Turkey slaps advertising ban on Twitter, Pinterest
Turkey on Tuesday slapped advertising bans on Twitter, Periscope and Pinterest over their non-compliance with a controversial new law that requires social media platforms to appoint legal representatives in the country.
The law—which human rights and media freedom groups say amounts to censorship—forces social media companies to maintain representatives in Turkey to deal with complaints about content on their platforms.
Companies that refuse to designate an official representative are subjected to fines, followed by advertising bans and could face bandwidth reductions that would make their platforms too slow to use. The ban is on selling online space for ads, which is what many social media companies make their money from.
Facebook avoided the advertising ban after it announced Monday that it had begun the process of assigning a legal entity in Turkey, joining LinkedIn, YouTube, TikTok, Dailymotion and the Russian social media site VKontakte, which have agreed to set up legal entities in Turkey.

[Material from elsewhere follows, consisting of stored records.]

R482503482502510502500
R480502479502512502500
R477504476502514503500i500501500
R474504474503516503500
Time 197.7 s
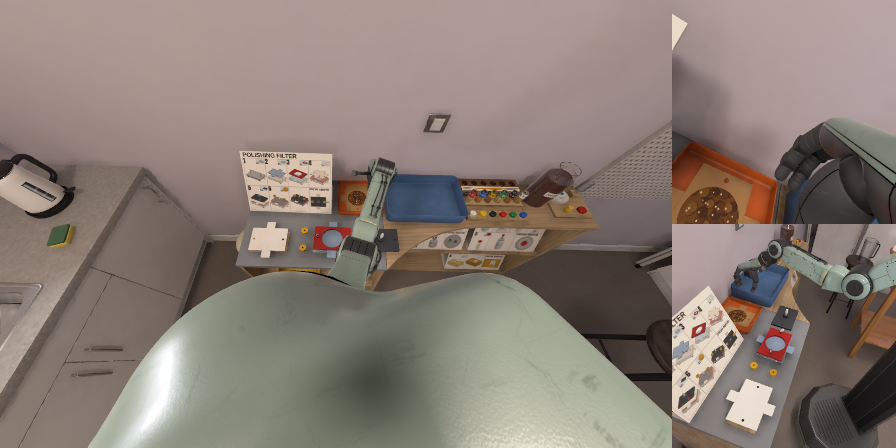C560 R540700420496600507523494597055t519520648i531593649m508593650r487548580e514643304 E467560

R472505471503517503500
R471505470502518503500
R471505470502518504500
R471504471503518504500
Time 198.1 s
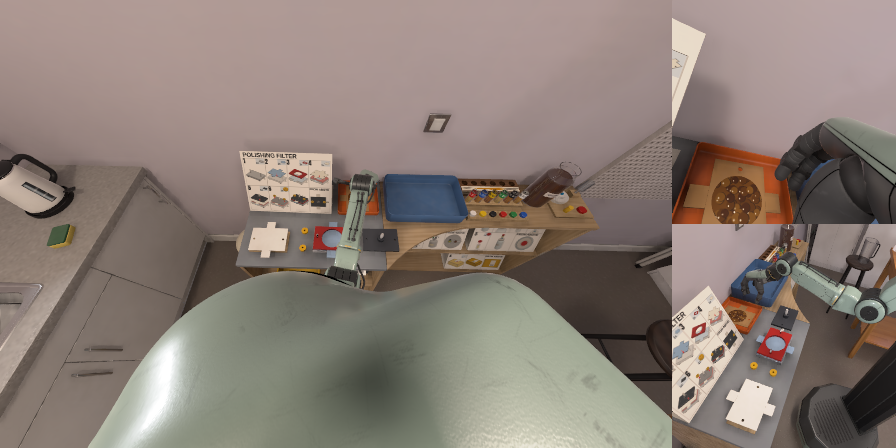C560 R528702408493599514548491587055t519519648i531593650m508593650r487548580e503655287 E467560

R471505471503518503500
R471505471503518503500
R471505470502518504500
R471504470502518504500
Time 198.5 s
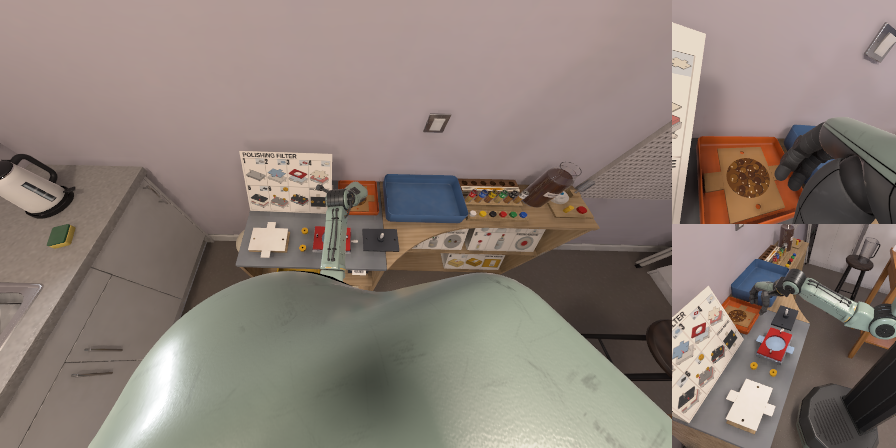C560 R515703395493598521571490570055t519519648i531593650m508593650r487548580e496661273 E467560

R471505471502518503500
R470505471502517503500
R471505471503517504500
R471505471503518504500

"We hope that Twitter and Pinterest which have still not announced their representatives will rapidly take the necessary steps," said Omer Fatih Sayan, the deputy minister in charge of communications and infrastructure, after the advertising bans for Twitter, it's live video-streaming app, Periscope and on the image sharing network, Pinterest, were announced on Turkey's Official Gazette.

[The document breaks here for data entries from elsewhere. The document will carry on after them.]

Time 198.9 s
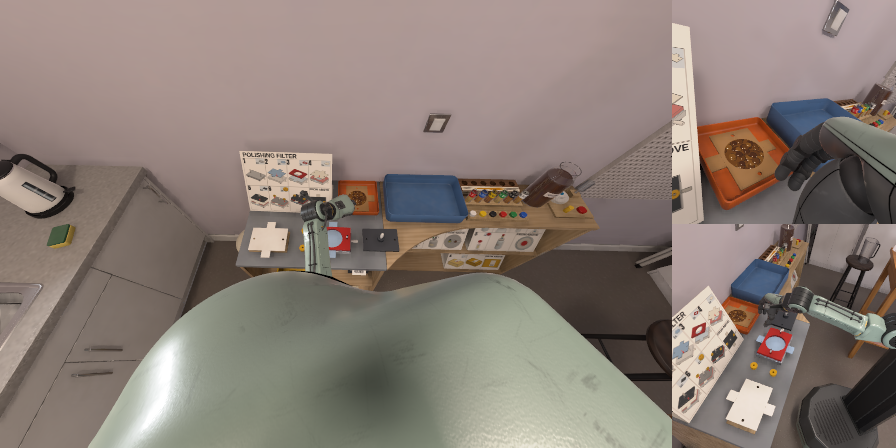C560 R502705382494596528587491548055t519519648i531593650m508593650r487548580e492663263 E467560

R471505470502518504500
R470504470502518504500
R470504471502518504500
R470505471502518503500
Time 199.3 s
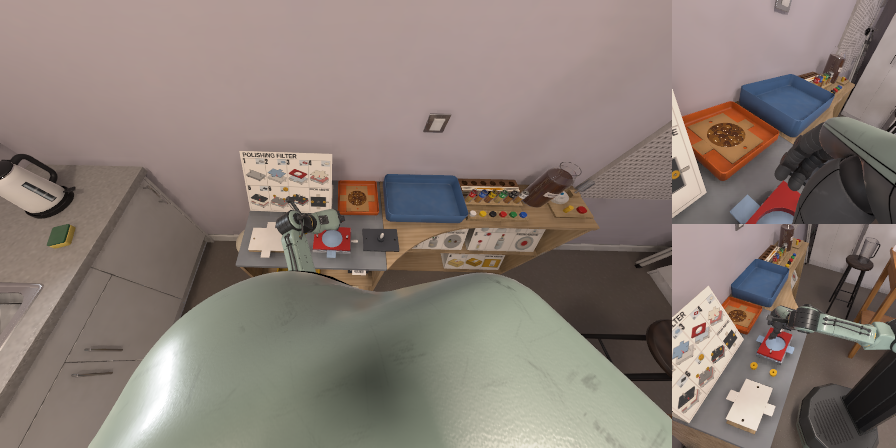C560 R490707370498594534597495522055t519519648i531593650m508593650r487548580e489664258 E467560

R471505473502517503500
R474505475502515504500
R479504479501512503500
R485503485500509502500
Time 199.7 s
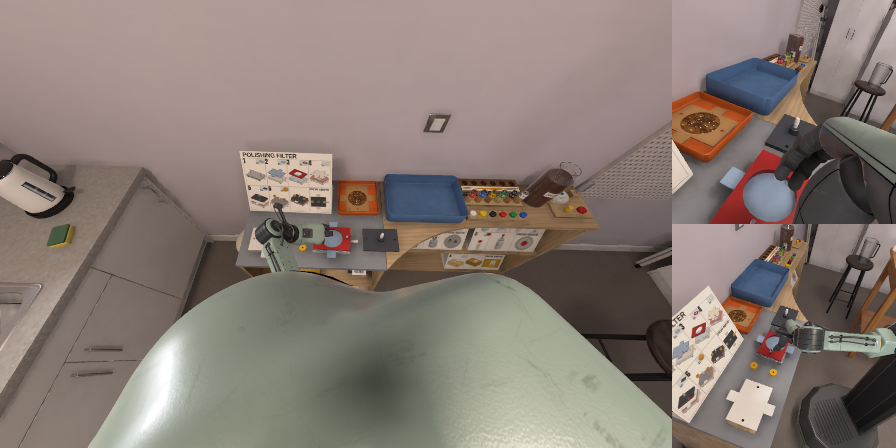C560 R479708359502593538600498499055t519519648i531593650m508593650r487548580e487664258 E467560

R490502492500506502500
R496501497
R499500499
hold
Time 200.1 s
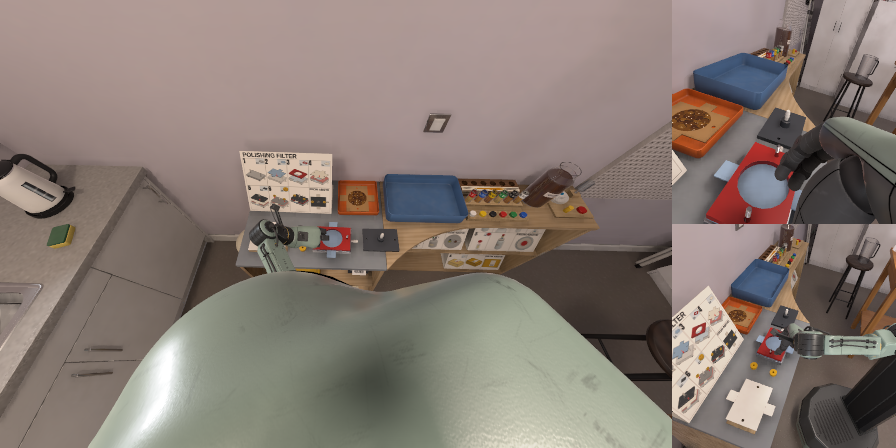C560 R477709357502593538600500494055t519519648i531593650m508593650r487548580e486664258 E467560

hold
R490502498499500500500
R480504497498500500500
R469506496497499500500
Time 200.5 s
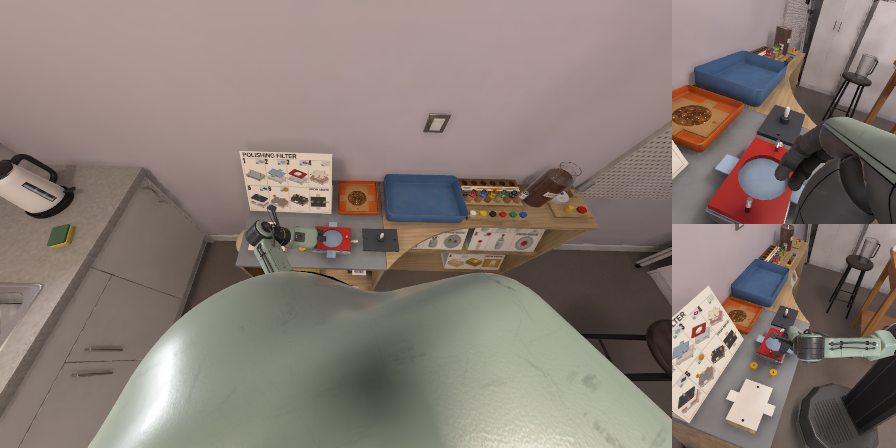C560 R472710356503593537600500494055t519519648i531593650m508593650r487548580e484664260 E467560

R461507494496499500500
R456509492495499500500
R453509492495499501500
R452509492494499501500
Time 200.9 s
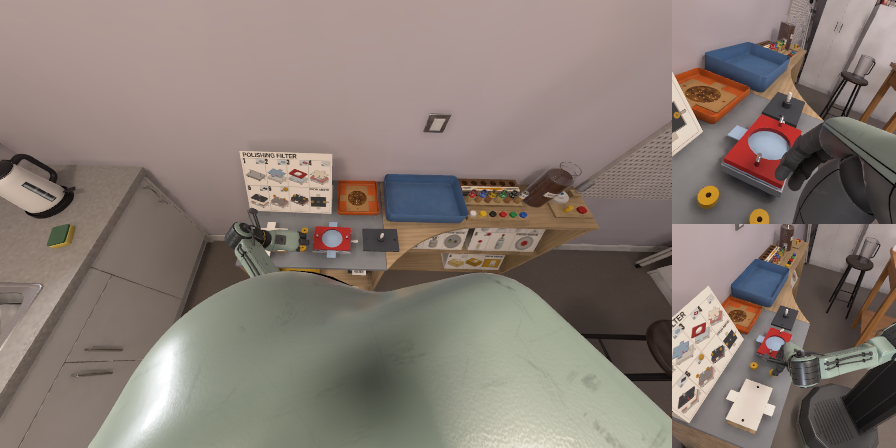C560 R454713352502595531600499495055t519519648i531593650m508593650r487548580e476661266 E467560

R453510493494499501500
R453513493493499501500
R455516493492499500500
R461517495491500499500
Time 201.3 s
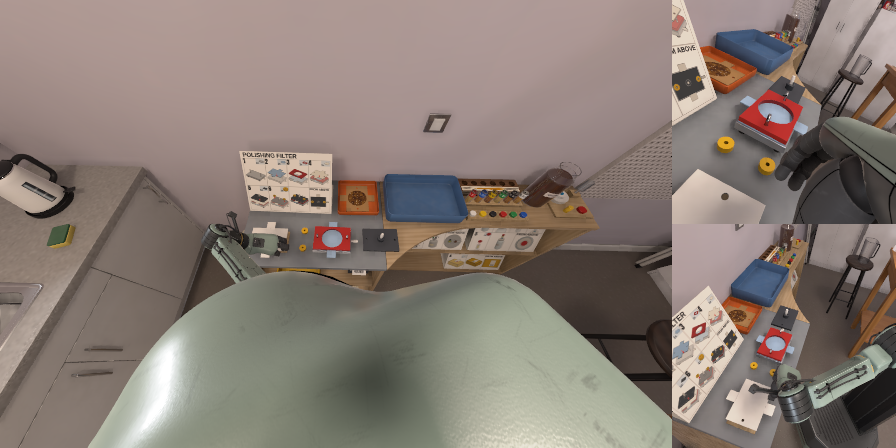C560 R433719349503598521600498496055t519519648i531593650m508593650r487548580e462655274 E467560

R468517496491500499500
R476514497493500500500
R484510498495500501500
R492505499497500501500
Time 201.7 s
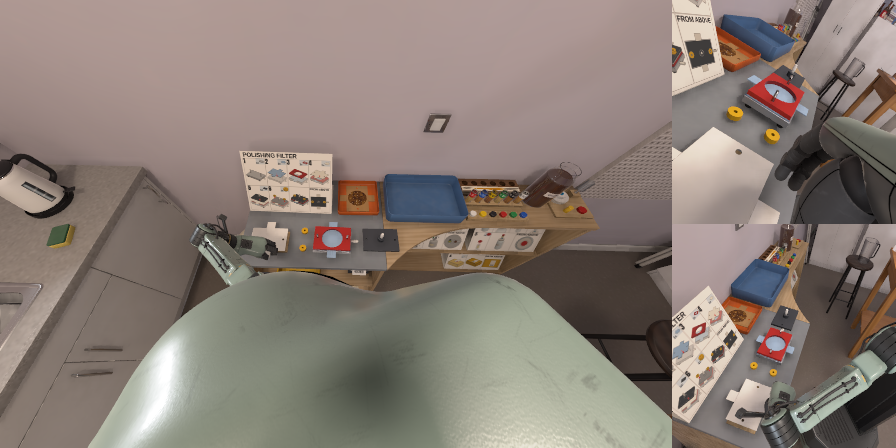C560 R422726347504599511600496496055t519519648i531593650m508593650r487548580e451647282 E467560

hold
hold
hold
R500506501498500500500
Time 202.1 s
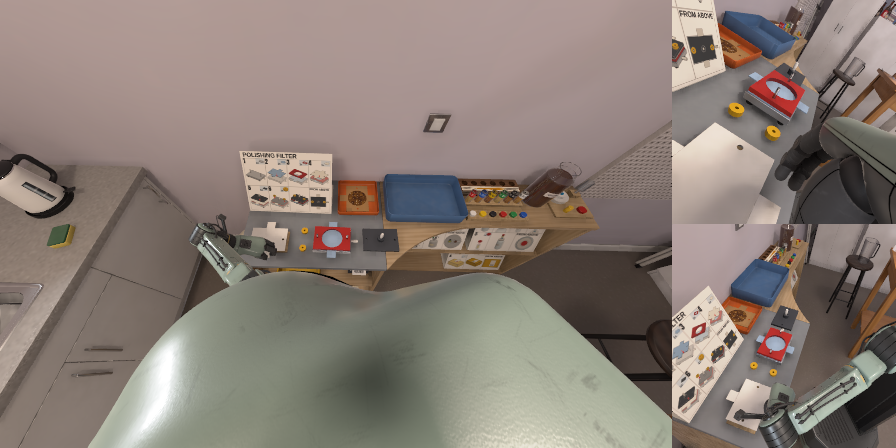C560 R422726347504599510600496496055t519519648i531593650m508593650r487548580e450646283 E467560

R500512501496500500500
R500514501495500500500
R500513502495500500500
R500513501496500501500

Sayan added: "It is our last wish to impose bandwidth reductions for social networks that insist on not complying with their obligations."
There was no immediate comment from Twitter and Pinterest over the advertising ban.
Under the law that came into effect in October, the local representative of social media companies would be tasked with responding to individual requests to take down content violating privacy and personal rights within 48 hours or to provide grounds for rejection. The company would be held liable for damages if the content is not removed or blocked within 24 hours.
The law also requires social media data to be stored in Turkey, raising concerns in a country where the government has a track record of clamping down on free speech.
Rights groups have said the decision by international tech companies to bow to Turkish pressure and appoint representatives would lead to censorship and violations of the right to privacy and access to information in a country where independent media is severely curtailed. The Freedom of Expression Association says more than 450,000 domains and 42,000 tweets have been blocked in Turkey since October.